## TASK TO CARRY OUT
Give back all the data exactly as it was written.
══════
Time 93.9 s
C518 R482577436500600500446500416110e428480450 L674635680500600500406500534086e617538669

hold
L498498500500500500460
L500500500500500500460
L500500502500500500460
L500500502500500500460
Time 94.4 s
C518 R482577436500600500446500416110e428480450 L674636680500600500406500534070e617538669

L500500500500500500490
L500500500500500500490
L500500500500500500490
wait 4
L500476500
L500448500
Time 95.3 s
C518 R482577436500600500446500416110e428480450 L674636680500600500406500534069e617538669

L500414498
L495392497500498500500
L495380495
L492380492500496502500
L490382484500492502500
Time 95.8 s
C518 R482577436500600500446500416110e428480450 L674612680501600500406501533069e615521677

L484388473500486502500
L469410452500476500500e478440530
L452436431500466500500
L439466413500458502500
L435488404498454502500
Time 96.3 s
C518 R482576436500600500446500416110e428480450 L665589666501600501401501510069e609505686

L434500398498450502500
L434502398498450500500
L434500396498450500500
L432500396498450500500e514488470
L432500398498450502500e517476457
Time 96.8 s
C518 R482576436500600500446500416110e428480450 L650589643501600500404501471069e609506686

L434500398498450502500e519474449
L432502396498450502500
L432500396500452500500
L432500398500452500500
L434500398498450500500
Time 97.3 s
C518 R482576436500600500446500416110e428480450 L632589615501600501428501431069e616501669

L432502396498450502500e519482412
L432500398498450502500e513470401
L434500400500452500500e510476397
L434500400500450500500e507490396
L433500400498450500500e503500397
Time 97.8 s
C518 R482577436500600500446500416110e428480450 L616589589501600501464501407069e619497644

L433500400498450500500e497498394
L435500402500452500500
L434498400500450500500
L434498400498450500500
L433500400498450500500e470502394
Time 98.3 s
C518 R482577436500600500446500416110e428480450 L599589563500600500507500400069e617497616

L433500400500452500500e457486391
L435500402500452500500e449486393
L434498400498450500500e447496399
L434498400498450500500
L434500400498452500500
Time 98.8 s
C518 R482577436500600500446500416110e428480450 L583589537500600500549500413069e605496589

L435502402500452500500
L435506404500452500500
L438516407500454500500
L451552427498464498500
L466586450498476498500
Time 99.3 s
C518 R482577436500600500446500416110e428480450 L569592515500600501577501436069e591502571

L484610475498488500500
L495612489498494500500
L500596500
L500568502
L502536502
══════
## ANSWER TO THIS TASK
Time 93.9 s
C518 R482577436500600500446500416110e428480450 L674635680500600500406500534086e617538669

hold
L498498500500500500460
L500500500500500500460
L500500502500500500460
L500500502500500500460
Time 94.4 s
C518 R482577436500600500446500416110e428480450 L674636680500600500406500534070e617538669

L500500500500500500490
L500500500500500500490
L500500500500500500490
wait 4
L500476500
L500448500
Time 95.3 s
C518 R482577436500600500446500416110e428480450 L674636680500600500406500534069e617538669

L500414498
L495392497500498500500
L495380495
L492380492500496502500
L490382484500492502500
Time 95.8 s
C518 R482577436500600500446500416110e428480450 L674612680501600500406501533069e615521677

L484388473500486502500
L469410452500476500500e478440530
L452436431500466500500
L439466413500458502500
L435488404498454502500
Time 96.3 s
C518 R482576436500600500446500416110e428480450 L665589666501600501401501510069e609505686

L434500398498450502500
L434502398498450500500
L434500396498450500500
L432500396498450500500e514488470
L432500398498450502500e517476457
Time 96.8 s
C518 R482576436500600500446500416110e428480450 L650589643501600500404501471069e609506686

L434500398498450502500e519474449
L432502396498450502500
L432500396500452500500
L432500398500452500500
L434500398498450500500
Time 97.3 s
C518 R482576436500600500446500416110e428480450 L632589615501600501428501431069e616501669

L432502396498450502500e519482412
L432500398498450502500e513470401
L434500400500452500500e510476397
L434500400500450500500e507490396
L433500400498450500500e503500397
Time 97.8 s
C518 R482577436500600500446500416110e428480450 L616589589501600501464501407069e619497644

L433500400498450500500e497498394
L435500402500452500500
L434498400500450500500
L434498400498450500500
L433500400498450500500e470502394
Time 98.3 s
C518 R482577436500600500446500416110e428480450 L599589563500600500507500400069e617497616

L433500400500452500500e457486391
L435500402500452500500e449486393
L434498400498450500500e447496399
L434498400498450500500
L434500400498452500500
Time 98.8 s
C518 R482577436500600500446500416110e428480450 L583589537500600500549500413069e605496589

L435502402500452500500
L435506404500452500500
L438516407500454500500
L451552427498464498500
L466586450498476498500
Time 99.3 s
C518 R482577436500600500446500416110e428480450 L569592515500600501577501436069e591502571

L484610475498488500500
L495612489498494500500
L500596500
L500568502
L502536502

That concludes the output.